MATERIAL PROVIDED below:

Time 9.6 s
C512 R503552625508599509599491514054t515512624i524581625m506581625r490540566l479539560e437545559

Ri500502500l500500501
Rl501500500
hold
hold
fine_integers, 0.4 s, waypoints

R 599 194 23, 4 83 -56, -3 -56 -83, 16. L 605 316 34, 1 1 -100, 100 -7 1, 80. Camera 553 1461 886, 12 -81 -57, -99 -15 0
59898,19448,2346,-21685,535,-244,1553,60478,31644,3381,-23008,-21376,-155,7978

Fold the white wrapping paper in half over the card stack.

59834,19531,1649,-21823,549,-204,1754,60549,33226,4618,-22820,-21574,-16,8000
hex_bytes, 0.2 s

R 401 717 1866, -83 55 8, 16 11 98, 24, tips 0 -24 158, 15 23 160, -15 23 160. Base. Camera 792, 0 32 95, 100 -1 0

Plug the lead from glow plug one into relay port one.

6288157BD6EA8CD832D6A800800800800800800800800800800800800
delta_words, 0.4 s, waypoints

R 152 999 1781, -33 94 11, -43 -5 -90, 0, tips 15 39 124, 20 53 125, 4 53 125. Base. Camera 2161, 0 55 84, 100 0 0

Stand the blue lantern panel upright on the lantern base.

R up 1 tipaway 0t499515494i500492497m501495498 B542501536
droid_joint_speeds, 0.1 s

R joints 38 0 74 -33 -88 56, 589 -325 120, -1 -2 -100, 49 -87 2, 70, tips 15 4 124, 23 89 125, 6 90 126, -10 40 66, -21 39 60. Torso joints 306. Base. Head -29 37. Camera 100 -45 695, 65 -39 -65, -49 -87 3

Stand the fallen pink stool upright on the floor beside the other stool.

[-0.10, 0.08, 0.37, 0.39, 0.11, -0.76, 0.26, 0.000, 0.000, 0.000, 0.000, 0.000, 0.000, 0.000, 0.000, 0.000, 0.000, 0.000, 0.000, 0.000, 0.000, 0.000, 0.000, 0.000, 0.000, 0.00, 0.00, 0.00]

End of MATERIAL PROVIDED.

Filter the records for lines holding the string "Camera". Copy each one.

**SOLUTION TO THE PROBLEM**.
R 599 194 23, 4 83 -56, -3 -56 -83, 16. L 605 316 34, 1 1 -100, 100 -7 1, 80. Camera 553 1461 886, 12 -81 -57, -99 -15 0
R 401 717 1866, -83 55 8, 16 11 98, 24, tips 0 -24 158, 15 23 160, -15 23 160. Base. Camera 792, 0 32 95, 100 -1 0
R 152 999 1781, -33 94 11, -43 -5 -90, 0, tips 15 39 124, 20 53 125, 4 53 125. Base. Camera 2161, 0 55 84, 100 0 0
R joints 38 0 74 -33 -88 56, 589 -325 120, -1 -2 -100, 49 -87 2, 70, tips 15 4 124, 23 89 125, 6 90 126, -10 40 66, -21 39 60. Torso joints 306. Base. Head -29 37. Camera 100 -45 695, 65 -39 -65, -49 -87 3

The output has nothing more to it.